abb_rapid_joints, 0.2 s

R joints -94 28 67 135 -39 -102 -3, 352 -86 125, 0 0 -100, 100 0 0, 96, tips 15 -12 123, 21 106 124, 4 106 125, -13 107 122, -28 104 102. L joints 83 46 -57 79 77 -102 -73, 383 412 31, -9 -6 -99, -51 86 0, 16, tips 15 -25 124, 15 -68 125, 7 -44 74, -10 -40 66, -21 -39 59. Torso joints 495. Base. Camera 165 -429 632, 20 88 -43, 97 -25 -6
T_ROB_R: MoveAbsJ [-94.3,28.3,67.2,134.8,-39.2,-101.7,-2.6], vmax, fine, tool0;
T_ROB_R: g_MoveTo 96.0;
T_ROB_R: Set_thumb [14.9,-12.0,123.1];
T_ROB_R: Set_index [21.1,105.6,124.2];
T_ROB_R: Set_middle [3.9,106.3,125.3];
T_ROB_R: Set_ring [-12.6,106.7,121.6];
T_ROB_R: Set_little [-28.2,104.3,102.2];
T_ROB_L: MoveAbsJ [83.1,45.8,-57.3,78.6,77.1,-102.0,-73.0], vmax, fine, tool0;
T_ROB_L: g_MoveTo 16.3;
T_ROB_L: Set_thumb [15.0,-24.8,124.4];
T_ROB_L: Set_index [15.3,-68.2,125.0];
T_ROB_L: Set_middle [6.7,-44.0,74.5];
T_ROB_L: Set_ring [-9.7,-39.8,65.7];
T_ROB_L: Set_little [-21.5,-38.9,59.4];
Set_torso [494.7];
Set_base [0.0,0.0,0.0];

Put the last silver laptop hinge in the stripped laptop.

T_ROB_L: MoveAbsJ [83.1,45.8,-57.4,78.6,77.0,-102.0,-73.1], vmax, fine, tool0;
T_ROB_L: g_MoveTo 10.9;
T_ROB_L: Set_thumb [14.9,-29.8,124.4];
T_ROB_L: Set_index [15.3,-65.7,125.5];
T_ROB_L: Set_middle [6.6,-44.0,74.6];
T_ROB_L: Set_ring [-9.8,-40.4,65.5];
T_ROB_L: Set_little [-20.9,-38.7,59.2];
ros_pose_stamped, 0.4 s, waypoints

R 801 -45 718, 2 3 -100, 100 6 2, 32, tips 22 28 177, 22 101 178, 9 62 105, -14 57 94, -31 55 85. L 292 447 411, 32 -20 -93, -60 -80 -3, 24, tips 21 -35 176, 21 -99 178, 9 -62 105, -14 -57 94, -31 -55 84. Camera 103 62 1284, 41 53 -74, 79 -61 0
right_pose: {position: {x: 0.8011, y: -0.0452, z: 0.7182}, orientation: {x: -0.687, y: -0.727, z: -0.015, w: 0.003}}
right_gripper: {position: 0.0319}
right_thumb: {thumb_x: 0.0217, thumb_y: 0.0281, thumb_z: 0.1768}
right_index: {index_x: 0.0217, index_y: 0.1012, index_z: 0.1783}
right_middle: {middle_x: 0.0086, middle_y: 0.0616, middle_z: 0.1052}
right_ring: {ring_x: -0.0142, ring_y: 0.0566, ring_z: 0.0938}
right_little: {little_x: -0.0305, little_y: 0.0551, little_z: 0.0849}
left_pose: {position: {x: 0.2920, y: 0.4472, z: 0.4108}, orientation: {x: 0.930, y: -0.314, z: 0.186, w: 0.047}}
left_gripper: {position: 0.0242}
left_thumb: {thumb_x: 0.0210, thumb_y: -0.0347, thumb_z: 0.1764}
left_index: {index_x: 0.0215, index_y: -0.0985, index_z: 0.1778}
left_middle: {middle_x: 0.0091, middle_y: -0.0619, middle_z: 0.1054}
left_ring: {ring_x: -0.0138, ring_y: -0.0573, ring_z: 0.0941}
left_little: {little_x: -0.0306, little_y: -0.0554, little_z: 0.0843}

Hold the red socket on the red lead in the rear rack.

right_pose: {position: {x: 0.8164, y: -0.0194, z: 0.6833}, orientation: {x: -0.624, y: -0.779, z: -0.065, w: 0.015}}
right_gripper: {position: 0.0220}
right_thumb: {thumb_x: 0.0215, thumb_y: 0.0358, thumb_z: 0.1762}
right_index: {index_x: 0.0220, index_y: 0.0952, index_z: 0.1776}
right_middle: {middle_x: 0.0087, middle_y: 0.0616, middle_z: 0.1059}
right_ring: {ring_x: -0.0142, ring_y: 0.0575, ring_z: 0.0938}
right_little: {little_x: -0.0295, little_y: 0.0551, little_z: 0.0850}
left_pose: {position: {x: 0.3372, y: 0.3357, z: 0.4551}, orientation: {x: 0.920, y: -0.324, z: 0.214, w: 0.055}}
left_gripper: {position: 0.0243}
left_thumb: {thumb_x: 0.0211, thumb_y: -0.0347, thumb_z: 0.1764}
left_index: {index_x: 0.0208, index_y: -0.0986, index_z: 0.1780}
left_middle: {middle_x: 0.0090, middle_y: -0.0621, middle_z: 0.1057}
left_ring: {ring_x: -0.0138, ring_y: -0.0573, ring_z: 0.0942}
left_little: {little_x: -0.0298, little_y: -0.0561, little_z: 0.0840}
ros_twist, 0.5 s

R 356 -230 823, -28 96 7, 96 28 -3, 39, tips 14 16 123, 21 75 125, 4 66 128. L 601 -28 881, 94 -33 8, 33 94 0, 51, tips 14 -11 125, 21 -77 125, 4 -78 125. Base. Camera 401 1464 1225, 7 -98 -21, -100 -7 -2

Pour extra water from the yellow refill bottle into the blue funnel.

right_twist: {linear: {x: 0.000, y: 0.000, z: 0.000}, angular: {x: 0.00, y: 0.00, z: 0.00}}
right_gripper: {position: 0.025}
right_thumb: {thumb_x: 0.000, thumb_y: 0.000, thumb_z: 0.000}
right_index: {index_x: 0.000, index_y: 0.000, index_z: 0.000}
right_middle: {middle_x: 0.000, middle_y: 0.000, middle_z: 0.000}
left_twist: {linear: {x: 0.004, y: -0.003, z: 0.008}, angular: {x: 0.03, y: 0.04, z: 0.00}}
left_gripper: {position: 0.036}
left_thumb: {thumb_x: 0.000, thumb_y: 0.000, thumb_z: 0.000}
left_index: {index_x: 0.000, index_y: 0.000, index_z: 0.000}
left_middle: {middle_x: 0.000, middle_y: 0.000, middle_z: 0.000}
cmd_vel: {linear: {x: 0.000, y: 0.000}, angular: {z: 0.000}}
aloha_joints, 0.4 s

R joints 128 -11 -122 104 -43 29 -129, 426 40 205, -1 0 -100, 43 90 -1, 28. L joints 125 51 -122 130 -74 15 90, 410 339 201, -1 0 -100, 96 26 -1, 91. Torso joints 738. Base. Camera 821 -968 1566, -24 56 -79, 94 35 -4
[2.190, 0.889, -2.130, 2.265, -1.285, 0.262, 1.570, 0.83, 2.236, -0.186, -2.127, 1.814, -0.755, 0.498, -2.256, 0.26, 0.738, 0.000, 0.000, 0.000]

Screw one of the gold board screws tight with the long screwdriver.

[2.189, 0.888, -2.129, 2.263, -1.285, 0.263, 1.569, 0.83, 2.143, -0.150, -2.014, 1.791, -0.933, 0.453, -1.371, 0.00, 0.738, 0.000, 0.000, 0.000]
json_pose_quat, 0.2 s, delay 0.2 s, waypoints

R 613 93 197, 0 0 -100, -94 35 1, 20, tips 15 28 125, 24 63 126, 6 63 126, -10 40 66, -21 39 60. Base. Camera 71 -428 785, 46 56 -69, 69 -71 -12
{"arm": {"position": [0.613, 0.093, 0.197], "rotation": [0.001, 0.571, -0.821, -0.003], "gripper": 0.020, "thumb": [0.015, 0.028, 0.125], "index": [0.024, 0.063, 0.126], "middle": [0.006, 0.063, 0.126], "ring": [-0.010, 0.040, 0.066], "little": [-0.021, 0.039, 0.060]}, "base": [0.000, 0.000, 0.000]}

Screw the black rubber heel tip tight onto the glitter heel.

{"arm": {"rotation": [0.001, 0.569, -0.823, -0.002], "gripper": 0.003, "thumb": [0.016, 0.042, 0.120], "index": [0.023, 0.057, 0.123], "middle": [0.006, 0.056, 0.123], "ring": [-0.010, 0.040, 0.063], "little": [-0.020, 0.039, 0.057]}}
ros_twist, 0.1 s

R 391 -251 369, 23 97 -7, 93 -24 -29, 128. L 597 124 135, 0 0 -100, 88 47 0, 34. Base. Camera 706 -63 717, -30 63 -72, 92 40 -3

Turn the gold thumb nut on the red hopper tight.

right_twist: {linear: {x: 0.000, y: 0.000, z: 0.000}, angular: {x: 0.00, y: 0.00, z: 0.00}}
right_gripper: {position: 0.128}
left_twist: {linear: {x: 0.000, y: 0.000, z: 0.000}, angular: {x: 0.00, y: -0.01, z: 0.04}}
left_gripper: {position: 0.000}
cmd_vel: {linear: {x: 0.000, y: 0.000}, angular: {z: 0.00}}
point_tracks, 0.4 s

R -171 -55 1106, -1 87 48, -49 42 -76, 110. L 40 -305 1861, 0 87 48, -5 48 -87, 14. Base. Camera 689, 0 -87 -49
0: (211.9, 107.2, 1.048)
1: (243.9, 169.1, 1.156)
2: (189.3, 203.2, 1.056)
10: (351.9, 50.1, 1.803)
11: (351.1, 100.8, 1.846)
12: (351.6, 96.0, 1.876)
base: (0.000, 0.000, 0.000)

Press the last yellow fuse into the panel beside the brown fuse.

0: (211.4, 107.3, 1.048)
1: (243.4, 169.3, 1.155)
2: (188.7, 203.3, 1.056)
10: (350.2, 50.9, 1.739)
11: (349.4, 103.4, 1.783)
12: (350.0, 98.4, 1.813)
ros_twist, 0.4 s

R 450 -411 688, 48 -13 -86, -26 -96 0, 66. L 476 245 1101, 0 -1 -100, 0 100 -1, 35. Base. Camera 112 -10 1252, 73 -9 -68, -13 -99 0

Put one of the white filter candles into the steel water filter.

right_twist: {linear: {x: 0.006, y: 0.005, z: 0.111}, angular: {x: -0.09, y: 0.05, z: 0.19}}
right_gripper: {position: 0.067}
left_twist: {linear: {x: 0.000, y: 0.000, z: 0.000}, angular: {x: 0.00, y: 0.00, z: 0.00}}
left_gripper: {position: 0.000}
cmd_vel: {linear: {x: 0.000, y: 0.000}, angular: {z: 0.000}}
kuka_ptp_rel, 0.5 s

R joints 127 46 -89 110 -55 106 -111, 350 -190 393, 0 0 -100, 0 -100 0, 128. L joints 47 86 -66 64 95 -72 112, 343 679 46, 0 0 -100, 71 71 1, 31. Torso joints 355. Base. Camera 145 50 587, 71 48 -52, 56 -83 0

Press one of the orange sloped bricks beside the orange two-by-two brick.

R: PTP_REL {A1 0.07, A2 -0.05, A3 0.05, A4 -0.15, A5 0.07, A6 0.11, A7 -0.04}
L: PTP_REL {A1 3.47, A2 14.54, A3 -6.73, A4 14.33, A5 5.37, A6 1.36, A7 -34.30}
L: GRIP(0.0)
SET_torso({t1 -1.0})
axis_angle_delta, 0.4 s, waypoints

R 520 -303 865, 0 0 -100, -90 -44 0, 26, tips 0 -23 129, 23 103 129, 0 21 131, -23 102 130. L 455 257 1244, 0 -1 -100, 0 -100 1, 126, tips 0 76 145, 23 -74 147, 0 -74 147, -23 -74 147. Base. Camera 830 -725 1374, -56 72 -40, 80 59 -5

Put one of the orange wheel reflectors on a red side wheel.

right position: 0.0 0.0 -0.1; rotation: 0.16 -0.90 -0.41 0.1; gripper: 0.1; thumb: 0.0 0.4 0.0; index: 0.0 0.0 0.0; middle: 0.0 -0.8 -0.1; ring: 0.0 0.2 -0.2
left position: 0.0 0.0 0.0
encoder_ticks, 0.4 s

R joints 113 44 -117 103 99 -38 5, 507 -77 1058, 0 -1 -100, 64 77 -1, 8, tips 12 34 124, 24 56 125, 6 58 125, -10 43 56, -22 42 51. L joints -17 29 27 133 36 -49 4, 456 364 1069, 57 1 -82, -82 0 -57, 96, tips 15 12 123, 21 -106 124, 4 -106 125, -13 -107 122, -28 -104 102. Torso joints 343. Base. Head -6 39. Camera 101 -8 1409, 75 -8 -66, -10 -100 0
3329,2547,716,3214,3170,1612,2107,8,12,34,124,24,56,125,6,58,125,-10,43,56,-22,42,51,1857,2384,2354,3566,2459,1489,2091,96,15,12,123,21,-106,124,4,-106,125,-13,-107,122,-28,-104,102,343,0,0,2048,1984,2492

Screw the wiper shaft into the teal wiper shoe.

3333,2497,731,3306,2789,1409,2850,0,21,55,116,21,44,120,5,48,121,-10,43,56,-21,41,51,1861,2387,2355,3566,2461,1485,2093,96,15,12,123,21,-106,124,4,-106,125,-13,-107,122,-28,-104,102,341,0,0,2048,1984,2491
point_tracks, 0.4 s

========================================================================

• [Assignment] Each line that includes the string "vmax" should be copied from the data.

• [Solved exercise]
T_ROB_R: MoveAbsJ [-94.3,28.3,67.2,134.8,-39.2,-101.7,-2.6], vmax, fine, tool0;
T_ROB_L: MoveAbsJ [83.1,45.8,-57.3,78.6,77.1,-102.0,-73.0], vmax, fine, tool0;
T_ROB_L: MoveAbsJ [83.1,45.8,-57.4,78.6,77.0,-102.0,-73.1], vmax, fine, tool0;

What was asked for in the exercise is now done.